Rithika Manna

Do we need ‘NEW’?:Rethinking Trends Through Emotional Connections, Sustainable Design, and Cultural Heritage

The design industry, in its pursuit of novelty and profit, often sidelines longevity, cultural heritage, and ecological responsibility—a tension epitomized by the furniture sector’s reliance on disposable, trend-driven products. This thesis interrogates these systemic shortcomings through the lens of furniture design, where the rise of "fast furniture" mirrors a broader crisis: industries prioritizing mass production over meaningful innovation, convenience over craftsmanship, and extraction over equity. By centering India’s ancestral practices of upcycling and heirloom preservation, the work challenges the linear "take-make-waste" model dominating modern design, proposing instead a modular, adaptive bed system that embodies circularity and emotional durability.

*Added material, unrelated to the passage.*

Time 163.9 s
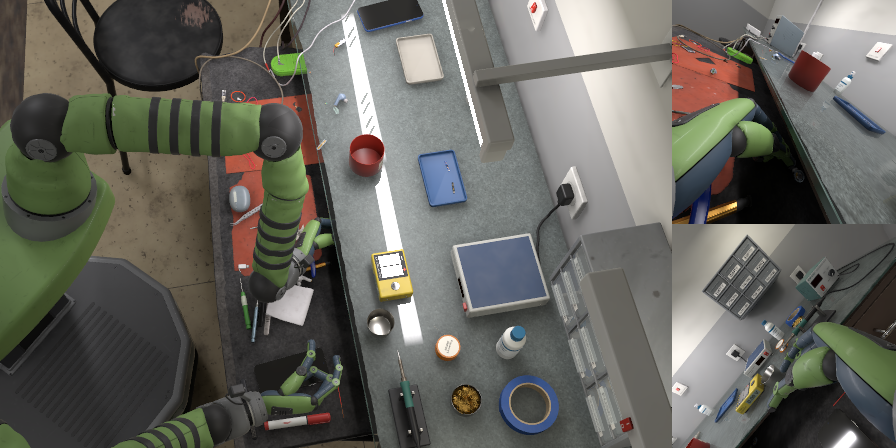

Drawing from Jenga-like modularity and the Indian ethos of jugaad (problem solving with limited resource), this thesis applies the concepts of Jugaad from lived experience, responding to the practical necessity of modular function into a sustainable ethos, using the example of furniture adapting to users’ evolving lives. This approach not only critiques the furniture industry’s environmental and cultural costs but also illuminates a path forward for the design field at large. By redefining value as communal rather than commercial—prioritizing repair, local materials, and intergenerational storytelling—the project demonstrates how design can honor planetary boundaries while nurturing human connection.
Ultimately, this thesis positions furniture as a microcosm of design’s broader failures and possibilities, arguing that sustainability demands a return to practices rooted in care, adaptability, and cultural memory. It calls for an industry-wide shift from capitalist disposability to regenerative systems, where objects serve as dynamic companions rather than transient commodities.